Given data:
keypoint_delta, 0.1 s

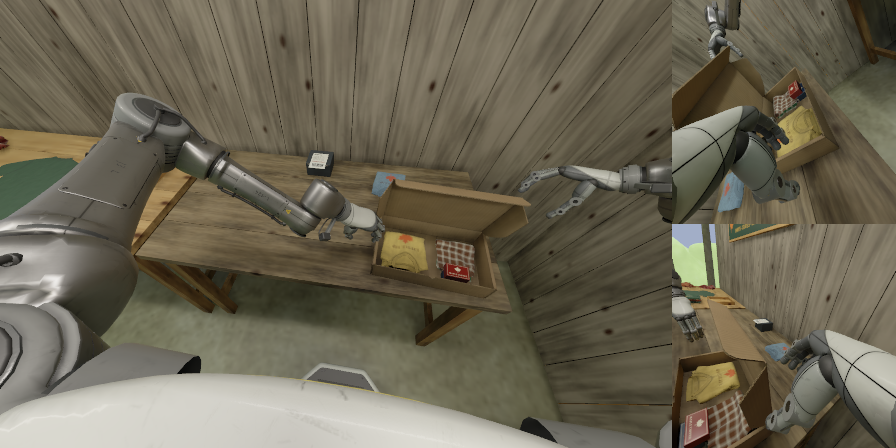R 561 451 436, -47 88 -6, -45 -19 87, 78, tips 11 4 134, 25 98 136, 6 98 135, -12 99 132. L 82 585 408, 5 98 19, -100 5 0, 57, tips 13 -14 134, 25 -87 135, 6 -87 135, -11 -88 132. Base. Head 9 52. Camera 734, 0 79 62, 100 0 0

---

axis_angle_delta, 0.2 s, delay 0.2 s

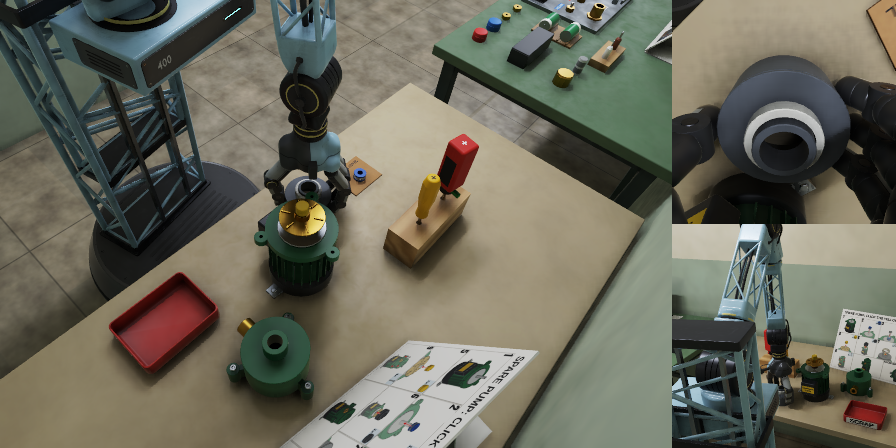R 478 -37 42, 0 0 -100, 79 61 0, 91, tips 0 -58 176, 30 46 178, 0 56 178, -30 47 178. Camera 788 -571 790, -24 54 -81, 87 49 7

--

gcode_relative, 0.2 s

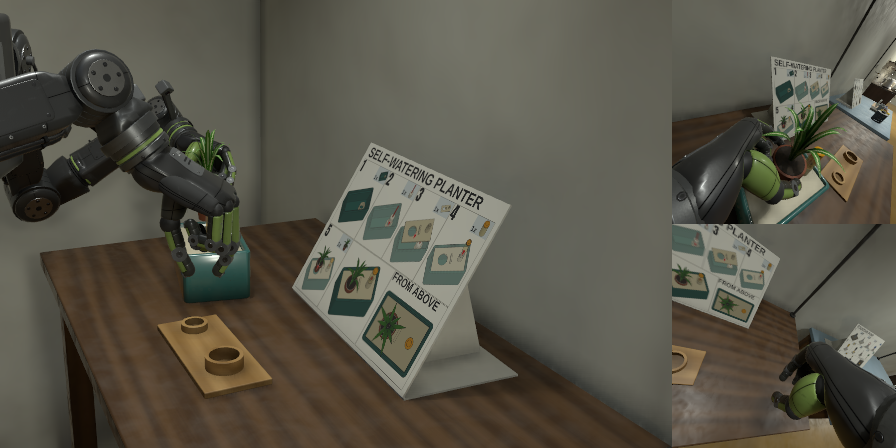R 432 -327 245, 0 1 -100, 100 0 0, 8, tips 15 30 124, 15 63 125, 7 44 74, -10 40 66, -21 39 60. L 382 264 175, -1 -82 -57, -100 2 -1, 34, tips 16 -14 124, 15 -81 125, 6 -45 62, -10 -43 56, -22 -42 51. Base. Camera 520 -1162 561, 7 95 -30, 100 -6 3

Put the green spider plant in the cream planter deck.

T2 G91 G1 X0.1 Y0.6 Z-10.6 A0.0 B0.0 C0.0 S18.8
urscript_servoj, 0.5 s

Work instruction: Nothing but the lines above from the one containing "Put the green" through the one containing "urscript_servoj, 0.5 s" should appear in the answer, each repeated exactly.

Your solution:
Put the green spider plant in the cream planter deck.

T2 G91 G1 X0.1 Y0.6 Z-10.6 A0.0 B0.0 C0.0 S18.8
urscript_servoj, 0.5 s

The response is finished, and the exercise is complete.